Addressing the Controversial Echo Studies

This post was authored by Neil J. Weissman, MD, FASE, FACC, president-elect of the American Society of Echocardiography.

Last week, JAMA Internal Medicine published two articles which have gotten substantial media attention questioning the value of echocardiography.  Both studies examine the utility of echocardiography in different settings.

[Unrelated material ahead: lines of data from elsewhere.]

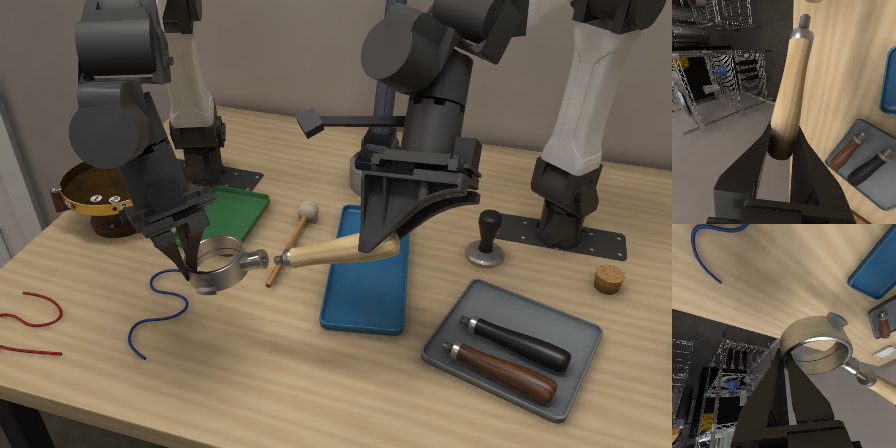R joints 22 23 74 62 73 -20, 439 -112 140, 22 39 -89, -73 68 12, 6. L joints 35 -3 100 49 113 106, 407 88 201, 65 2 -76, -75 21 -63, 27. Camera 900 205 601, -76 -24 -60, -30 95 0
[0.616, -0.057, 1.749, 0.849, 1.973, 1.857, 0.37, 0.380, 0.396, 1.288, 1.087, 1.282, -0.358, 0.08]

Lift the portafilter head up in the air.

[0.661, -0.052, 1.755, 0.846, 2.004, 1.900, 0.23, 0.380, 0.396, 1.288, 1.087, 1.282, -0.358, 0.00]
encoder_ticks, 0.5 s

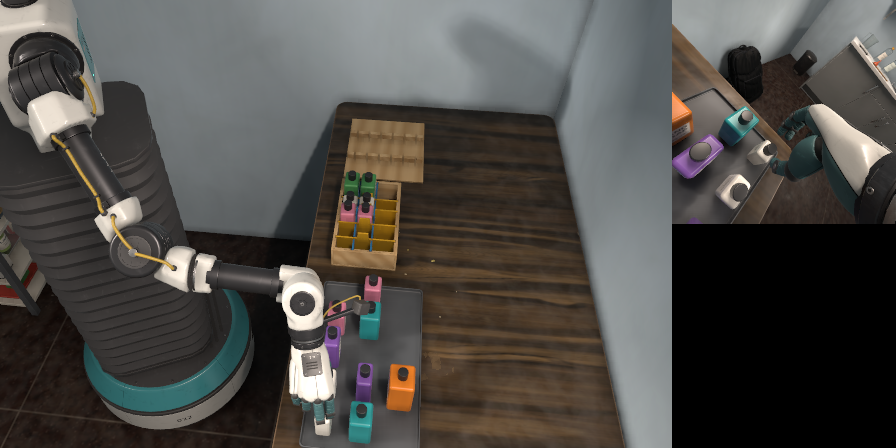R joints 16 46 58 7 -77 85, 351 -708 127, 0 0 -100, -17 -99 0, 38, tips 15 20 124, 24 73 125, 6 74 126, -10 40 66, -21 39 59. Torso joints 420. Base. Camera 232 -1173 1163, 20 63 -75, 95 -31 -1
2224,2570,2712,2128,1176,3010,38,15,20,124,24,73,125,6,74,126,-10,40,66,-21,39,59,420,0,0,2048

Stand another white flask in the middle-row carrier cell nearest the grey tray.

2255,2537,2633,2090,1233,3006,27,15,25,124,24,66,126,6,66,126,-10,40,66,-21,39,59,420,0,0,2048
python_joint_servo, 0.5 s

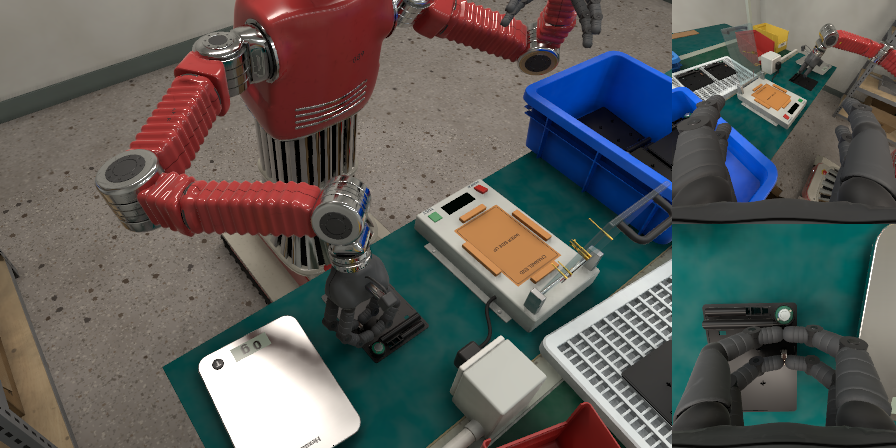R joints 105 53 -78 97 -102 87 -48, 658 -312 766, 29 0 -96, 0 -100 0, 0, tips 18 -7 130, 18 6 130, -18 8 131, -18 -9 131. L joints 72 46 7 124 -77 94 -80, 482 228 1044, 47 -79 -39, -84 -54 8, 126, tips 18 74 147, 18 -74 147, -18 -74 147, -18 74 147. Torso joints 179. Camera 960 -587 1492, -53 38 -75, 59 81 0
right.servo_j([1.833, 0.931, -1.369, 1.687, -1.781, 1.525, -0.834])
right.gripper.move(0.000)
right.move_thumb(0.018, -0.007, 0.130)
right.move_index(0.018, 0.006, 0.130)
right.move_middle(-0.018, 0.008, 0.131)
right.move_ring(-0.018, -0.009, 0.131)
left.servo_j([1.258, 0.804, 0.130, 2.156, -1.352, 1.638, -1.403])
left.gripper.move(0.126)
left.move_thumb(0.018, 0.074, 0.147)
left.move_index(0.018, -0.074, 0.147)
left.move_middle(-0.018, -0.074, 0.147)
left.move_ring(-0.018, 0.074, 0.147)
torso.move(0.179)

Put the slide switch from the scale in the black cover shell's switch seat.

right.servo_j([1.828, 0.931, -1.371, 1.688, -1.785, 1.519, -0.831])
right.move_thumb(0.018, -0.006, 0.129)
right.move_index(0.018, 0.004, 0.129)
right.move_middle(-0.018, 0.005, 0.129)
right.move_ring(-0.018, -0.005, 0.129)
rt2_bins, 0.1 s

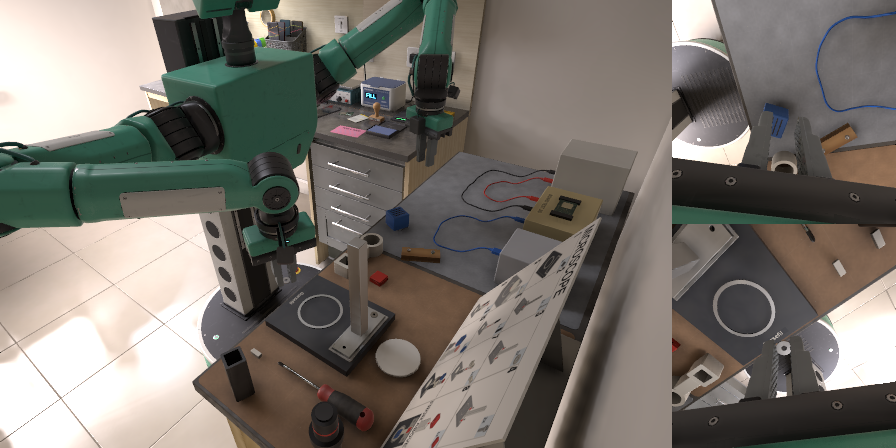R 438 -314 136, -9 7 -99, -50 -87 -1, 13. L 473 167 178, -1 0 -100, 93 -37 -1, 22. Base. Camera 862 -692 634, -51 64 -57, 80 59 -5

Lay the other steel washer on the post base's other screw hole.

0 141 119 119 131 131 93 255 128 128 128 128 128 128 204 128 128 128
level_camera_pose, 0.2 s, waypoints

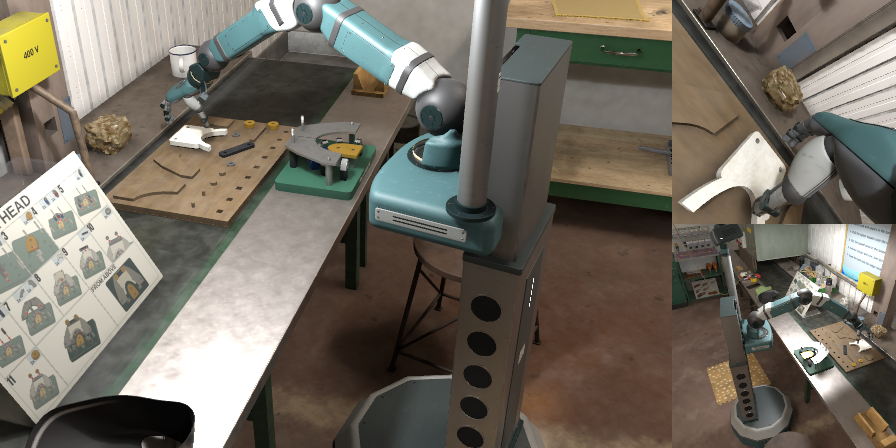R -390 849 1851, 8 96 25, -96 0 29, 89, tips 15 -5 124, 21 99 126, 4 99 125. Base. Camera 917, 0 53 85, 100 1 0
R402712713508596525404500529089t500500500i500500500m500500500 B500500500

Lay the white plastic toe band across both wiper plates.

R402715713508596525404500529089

The first study, Appropriate Use and Clinical Impact of Transthoracic Echocardiography (TTE) found that, while approximately 92 percent of echoes performed in April 2011 were deemed “appropriate” using Appropriate Use Criteria (AUC), only about 1 in 3 resulted in an “active change in care.” The media contend that these results imply that the 2011 AUC for Echocardiography, which were endorsed by the ACC and ASE in partnership with other subspecialty organizations, are flawed and that an echo should only be performed if it is likely to result in an active change in care.  Of special concern is the contention that these results could be extrapolated to the population as a whole, and could result in $230 million dollars of savings for Medicare.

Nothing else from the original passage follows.